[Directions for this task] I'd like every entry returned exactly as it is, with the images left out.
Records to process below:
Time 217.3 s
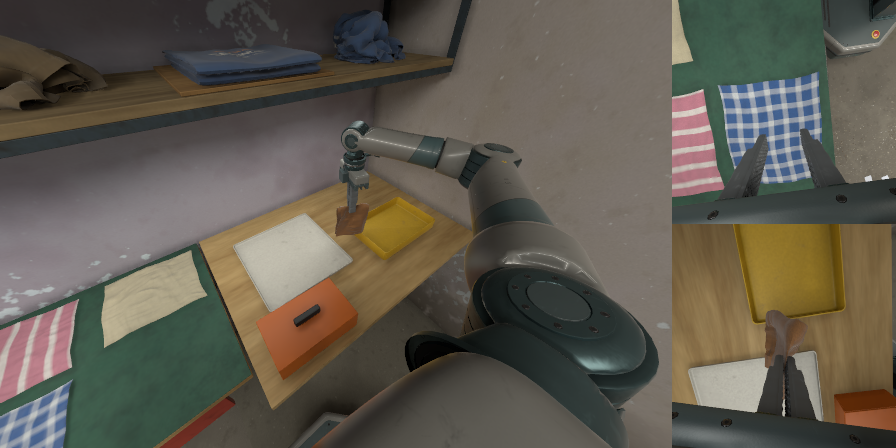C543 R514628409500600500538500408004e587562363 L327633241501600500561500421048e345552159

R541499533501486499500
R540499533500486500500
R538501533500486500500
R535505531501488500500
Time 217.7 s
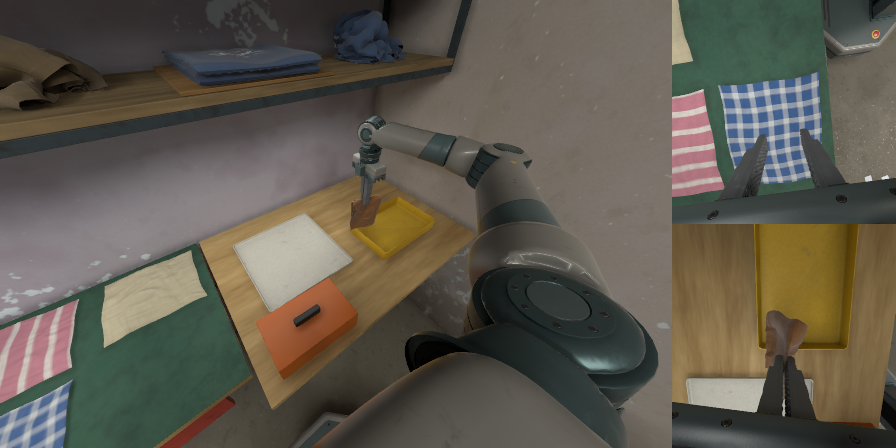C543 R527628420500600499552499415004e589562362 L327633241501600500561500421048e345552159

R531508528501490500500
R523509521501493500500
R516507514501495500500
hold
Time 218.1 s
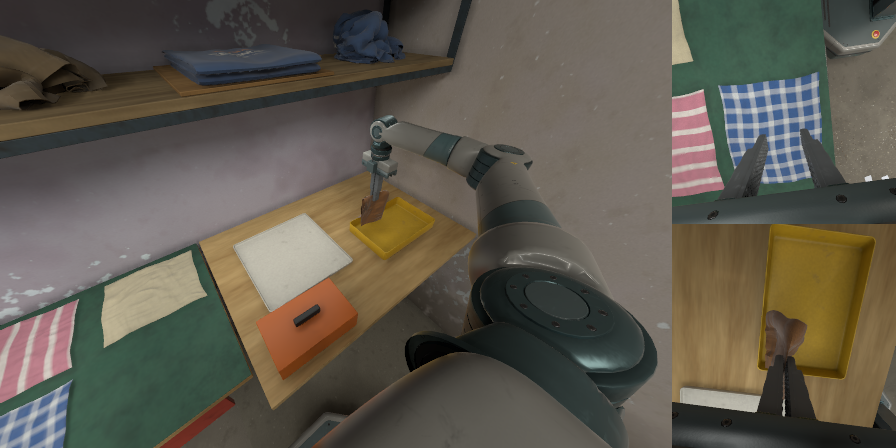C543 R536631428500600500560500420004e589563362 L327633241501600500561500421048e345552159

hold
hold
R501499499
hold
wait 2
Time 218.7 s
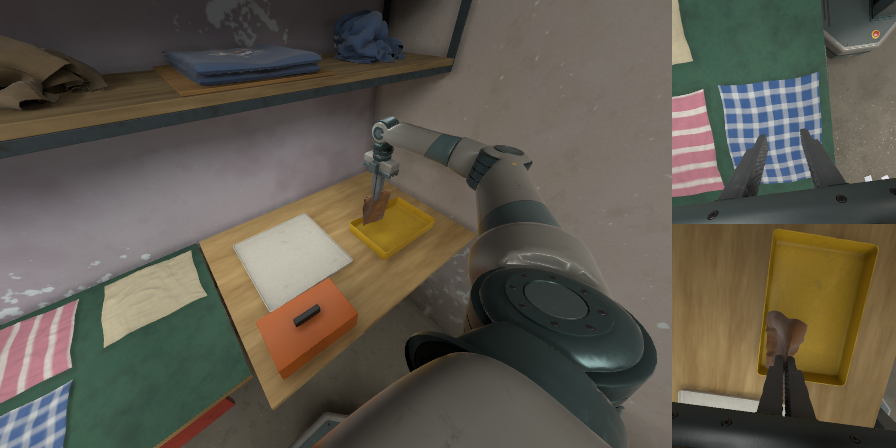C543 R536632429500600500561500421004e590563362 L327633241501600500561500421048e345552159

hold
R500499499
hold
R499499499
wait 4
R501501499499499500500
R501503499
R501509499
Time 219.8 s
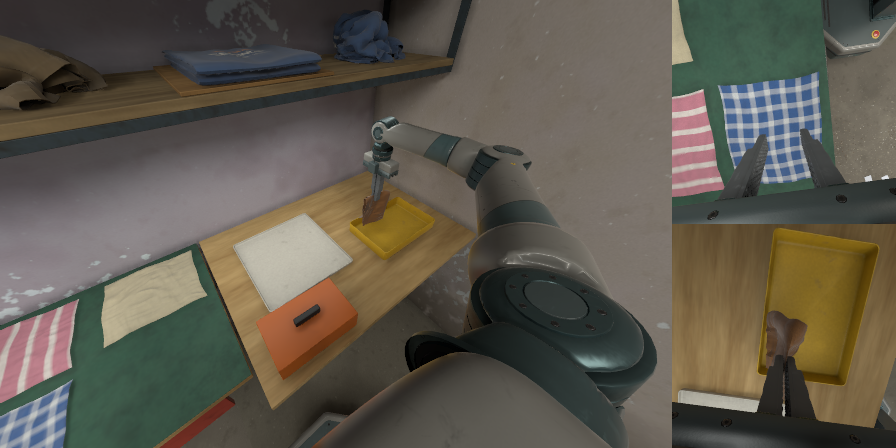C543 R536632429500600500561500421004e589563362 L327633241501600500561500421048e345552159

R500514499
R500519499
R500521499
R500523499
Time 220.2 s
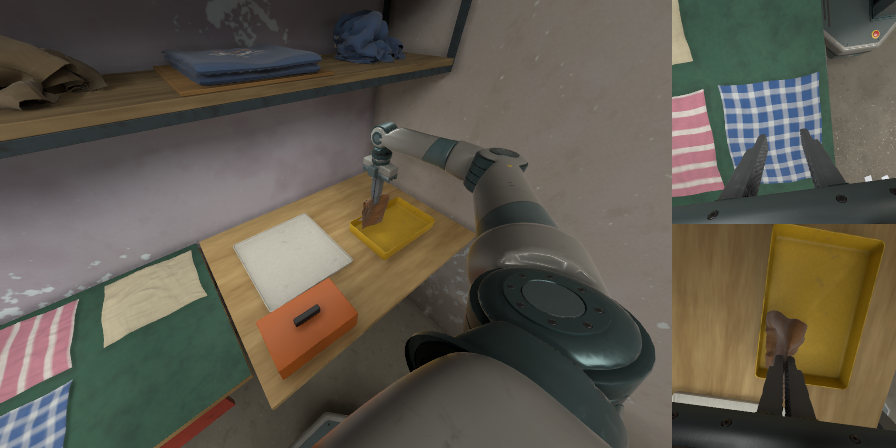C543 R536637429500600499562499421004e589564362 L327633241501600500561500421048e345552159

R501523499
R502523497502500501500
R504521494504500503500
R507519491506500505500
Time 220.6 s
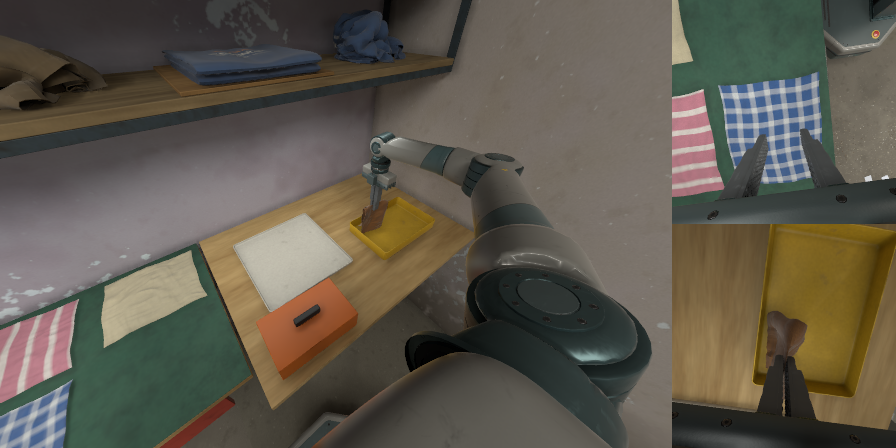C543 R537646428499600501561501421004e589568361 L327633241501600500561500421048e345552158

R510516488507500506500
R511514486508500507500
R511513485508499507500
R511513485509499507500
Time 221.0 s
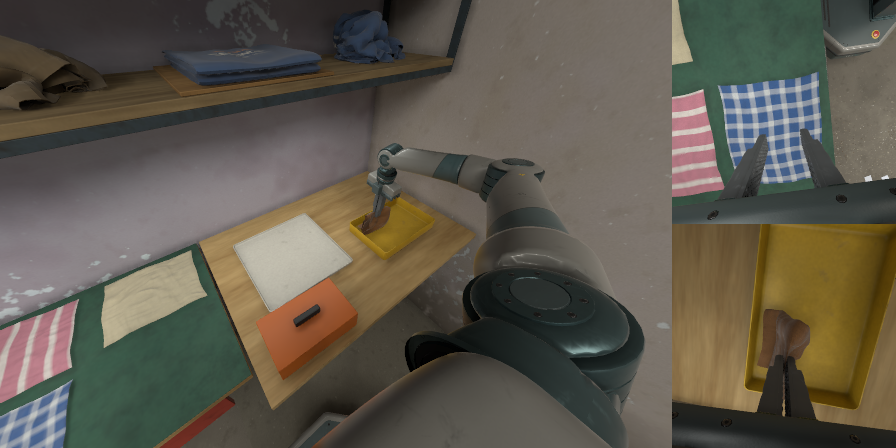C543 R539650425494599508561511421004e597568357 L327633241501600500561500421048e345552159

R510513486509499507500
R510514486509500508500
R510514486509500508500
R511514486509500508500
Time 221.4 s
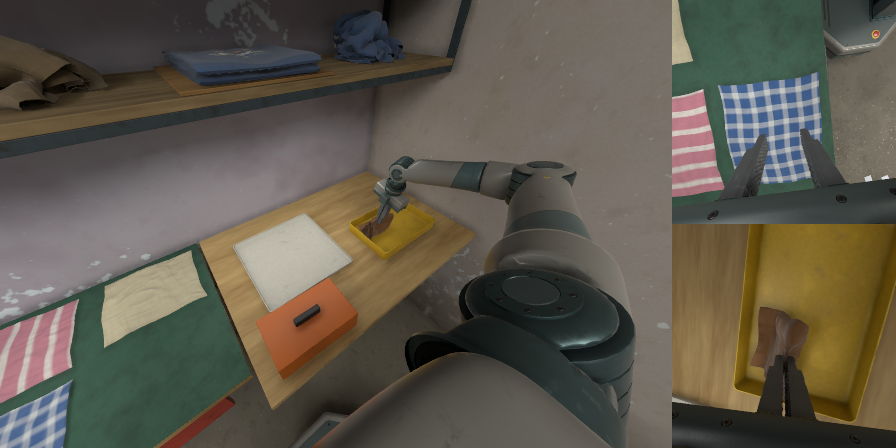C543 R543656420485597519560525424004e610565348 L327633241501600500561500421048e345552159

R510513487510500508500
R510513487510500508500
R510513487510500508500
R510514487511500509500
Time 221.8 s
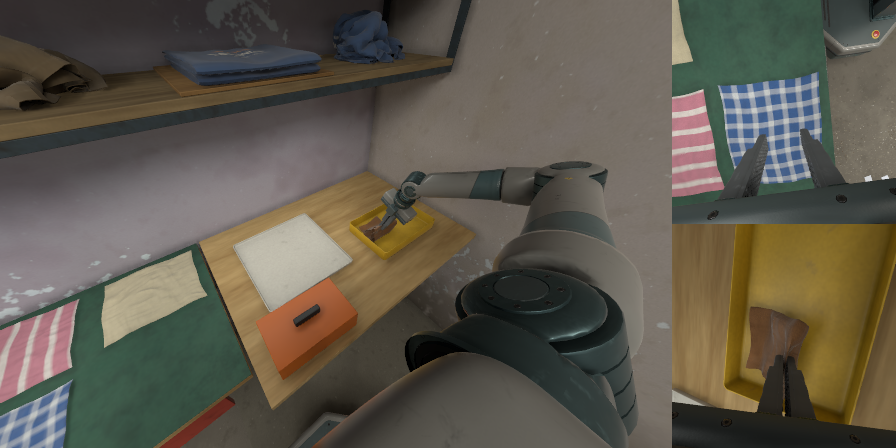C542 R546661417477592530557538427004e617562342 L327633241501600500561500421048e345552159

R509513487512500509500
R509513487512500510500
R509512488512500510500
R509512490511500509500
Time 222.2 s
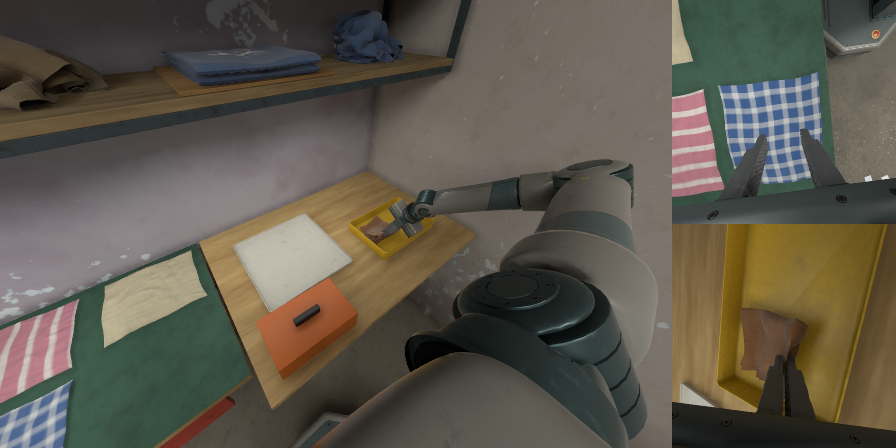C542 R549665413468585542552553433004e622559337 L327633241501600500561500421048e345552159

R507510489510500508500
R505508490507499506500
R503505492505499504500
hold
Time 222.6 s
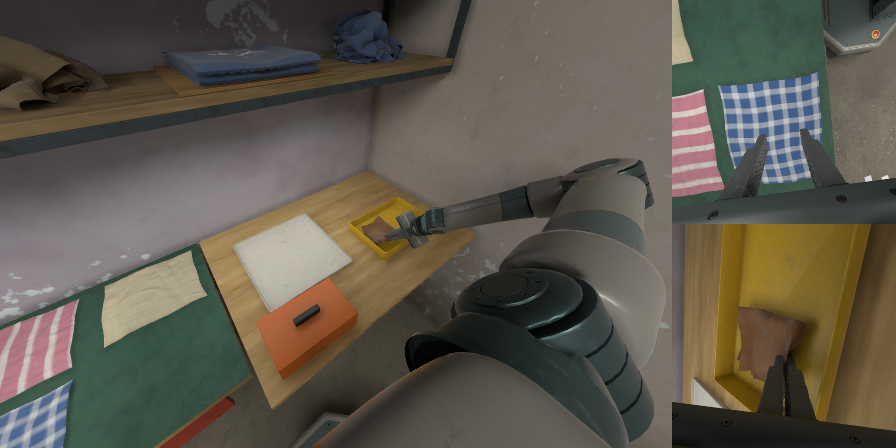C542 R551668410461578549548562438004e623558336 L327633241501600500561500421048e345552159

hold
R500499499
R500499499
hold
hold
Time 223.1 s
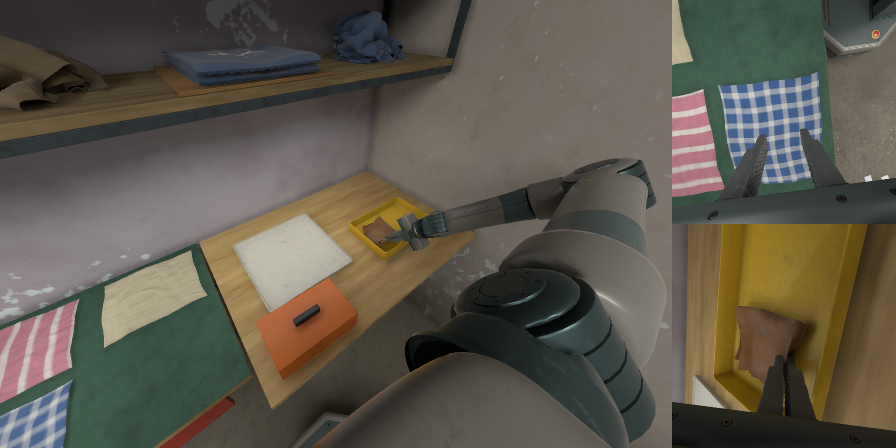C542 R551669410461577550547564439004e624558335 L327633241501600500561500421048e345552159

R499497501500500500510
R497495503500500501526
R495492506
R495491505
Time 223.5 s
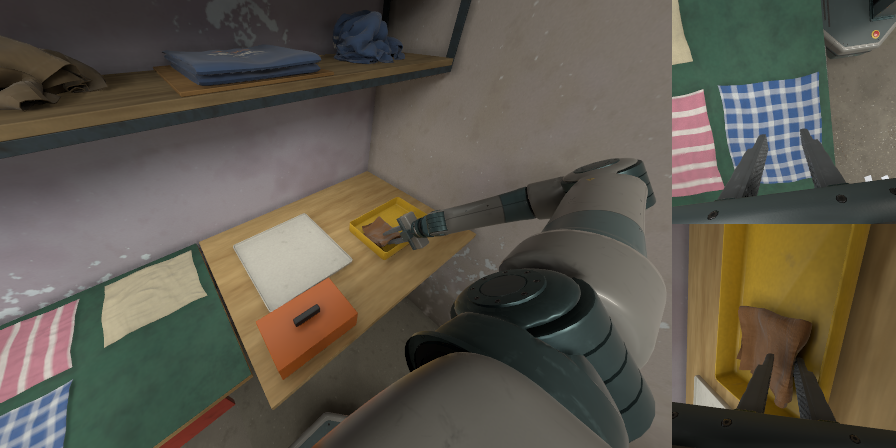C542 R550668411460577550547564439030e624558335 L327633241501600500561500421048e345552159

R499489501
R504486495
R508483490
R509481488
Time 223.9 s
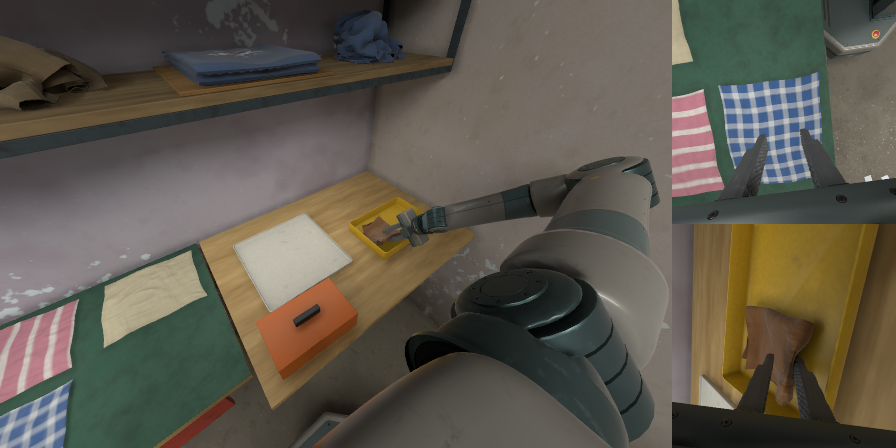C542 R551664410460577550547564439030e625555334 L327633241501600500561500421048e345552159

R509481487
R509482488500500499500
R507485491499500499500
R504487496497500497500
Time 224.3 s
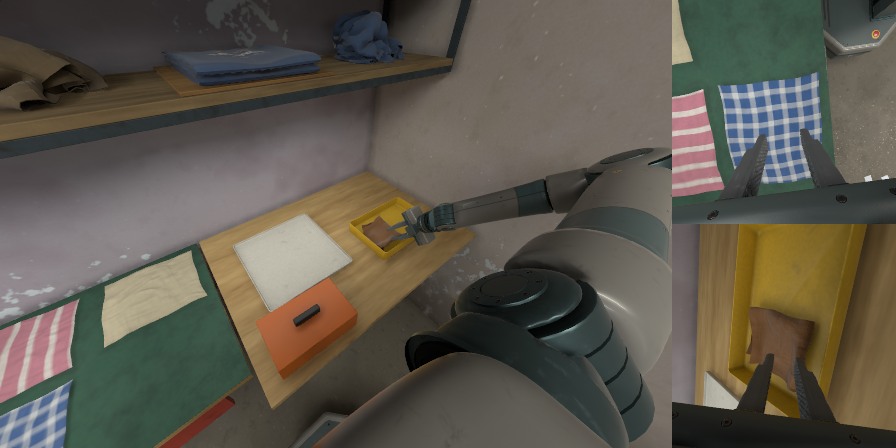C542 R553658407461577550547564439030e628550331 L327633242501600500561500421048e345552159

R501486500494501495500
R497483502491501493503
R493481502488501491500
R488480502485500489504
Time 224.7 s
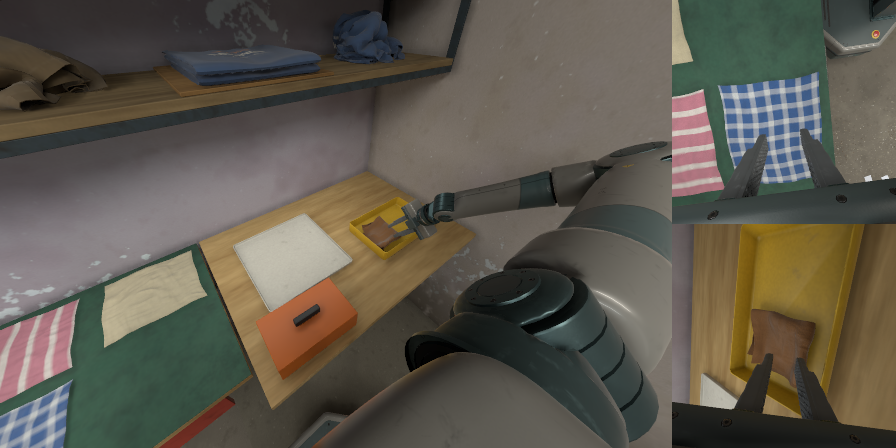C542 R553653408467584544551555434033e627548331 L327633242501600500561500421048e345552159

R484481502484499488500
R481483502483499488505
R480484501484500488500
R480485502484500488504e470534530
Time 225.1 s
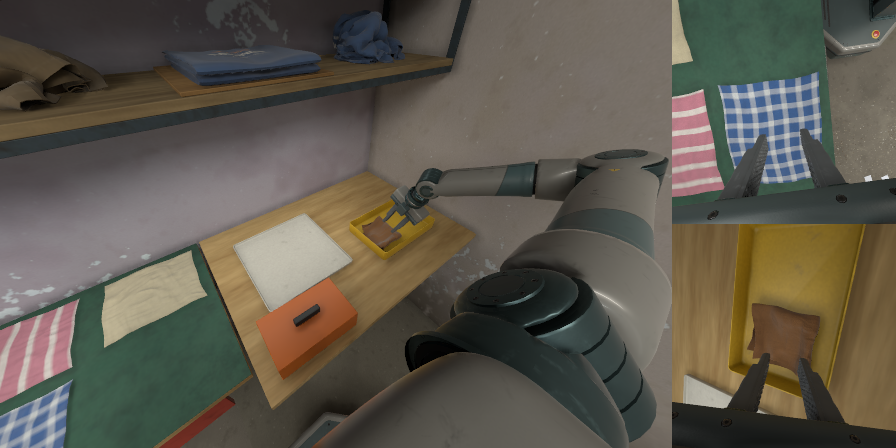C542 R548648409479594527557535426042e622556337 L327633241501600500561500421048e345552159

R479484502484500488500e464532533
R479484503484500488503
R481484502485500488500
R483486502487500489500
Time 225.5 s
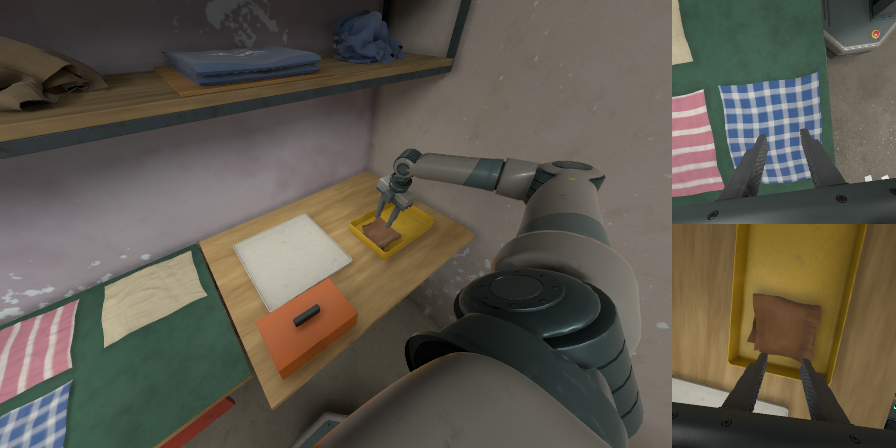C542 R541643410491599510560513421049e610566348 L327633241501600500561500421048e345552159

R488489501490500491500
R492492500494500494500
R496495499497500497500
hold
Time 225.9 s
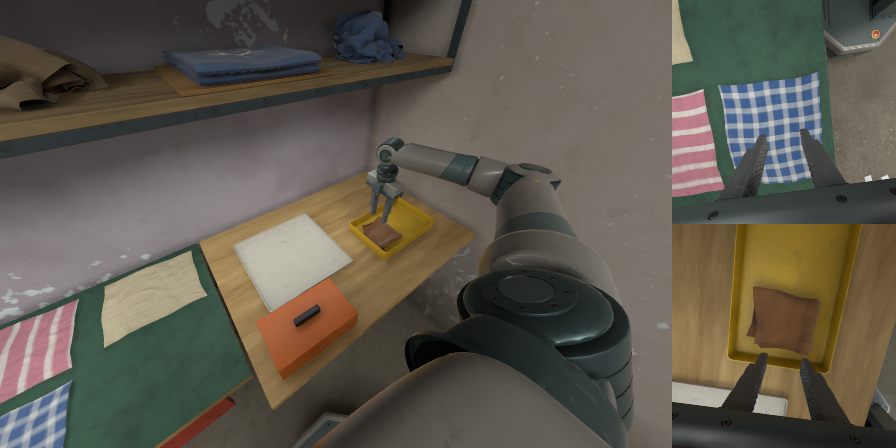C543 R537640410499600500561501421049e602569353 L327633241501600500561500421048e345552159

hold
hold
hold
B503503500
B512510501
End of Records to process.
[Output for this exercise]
Time 217.3 s
C543 R514628409500600500538500408004e587562363 L327633241501600500561500421048e345552159

R541499533501486499500
R540499533500486500500
R538501533500486500500
R535505531501488500500
Time 217.7 s
C543 R527628420500600499552499415004e589562362 L327633241501600500561500421048e345552159

R531508528501490500500
R523509521501493500500
R516507514501495500500
hold
Time 218.1 s
C543 R536631428500600500560500420004e589563362 L327633241501600500561500421048e345552159

hold
hold
R501499499
hold
wait 2
Time 218.7 s
C543 R536632429500600500561500421004e590563362 L327633241501600500561500421048e345552159

hold
R500499499
hold
R499499499
wait 4
R501501499499499500500
R501503499
R501509499
Time 219.8 s
C543 R536632429500600500561500421004e589563362 L327633241501600500561500421048e345552159

R500514499
R500519499
R500521499
R500523499
Time 220.2 s
C543 R536637429500600499562499421004e589564362 L327633241501600500561500421048e345552159

R501523499
R502523497502500501500
R504521494504500503500
R507519491506500505500
Time 220.6 s
C543 R537646428499600501561501421004e589568361 L327633241501600500561500421048e345552158

R510516488507500506500
R511514486508500507500
R511513485508499507500
R511513485509499507500
Time 221.0 s
C543 R539650425494599508561511421004e597568357 L327633241501600500561500421048e345552159

R510513486509499507500
R510514486509500508500
R510514486509500508500
R511514486509500508500
Time 221.4 s
C543 R543656420485597519560525424004e610565348 L327633241501600500561500421048e345552159

R510513487510500508500
R510513487510500508500
R510513487510500508500
R510514487511500509500
Time 221.8 s
C542 R546661417477592530557538427004e617562342 L327633241501600500561500421048e345552159

R509513487512500509500
R509513487512500510500
R509512488512500510500
R509512490511500509500
Time 222.2 s
C542 R549665413468585542552553433004e622559337 L327633241501600500561500421048e345552159

R507510489510500508500
R505508490507499506500
R503505492505499504500
hold
Time 222.6 s
C542 R551668410461578549548562438004e623558336 L327633241501600500561500421048e345552159

hold
R500499499
R500499499
hold
hold
Time 223.1 s
C542 R551669410461577550547564439004e624558335 L327633241501600500561500421048e345552159

R499497501500500500510
R497495503500500501526
R495492506
R495491505
Time 223.5 s
C542 R550668411460577550547564439030e624558335 L327633241501600500561500421048e345552159

R499489501
R504486495
R508483490
R509481488
Time 223.9 s
C542 R551664410460577550547564439030e625555334 L327633241501600500561500421048e345552159

R509481487
R509482488500500499500
R507485491499500499500
R504487496497500497500
Time 224.3 s
C542 R553658407461577550547564439030e628550331 L327633242501600500561500421048e345552159

R501486500494501495500
R497483502491501493503
R493481502488501491500
R488480502485500489504
Time 224.7 s
C542 R553653408467584544551555434033e627548331 L327633242501600500561500421048e345552159

R484481502484499488500
R481483502483499488505
R480484501484500488500
R480485502484500488504e470534530
Time 225.1 s
C542 R548648409479594527557535426042e622556337 L327633241501600500561500421048e345552159

R479484502484500488500e464532533
R479484503484500488503
R481484502485500488500
R483486502487500489500
Time 225.5 s
C542 R541643410491599510560513421049e610566348 L327633241501600500561500421048e345552159

R488489501490500491500
R492492500494500494500
R496495499497500497500
hold
Time 225.9 s
C543 R537640410499600500561501421049e602569353 L327633241501600500561500421048e345552159

hold
hold
hold
B503503500
B512510501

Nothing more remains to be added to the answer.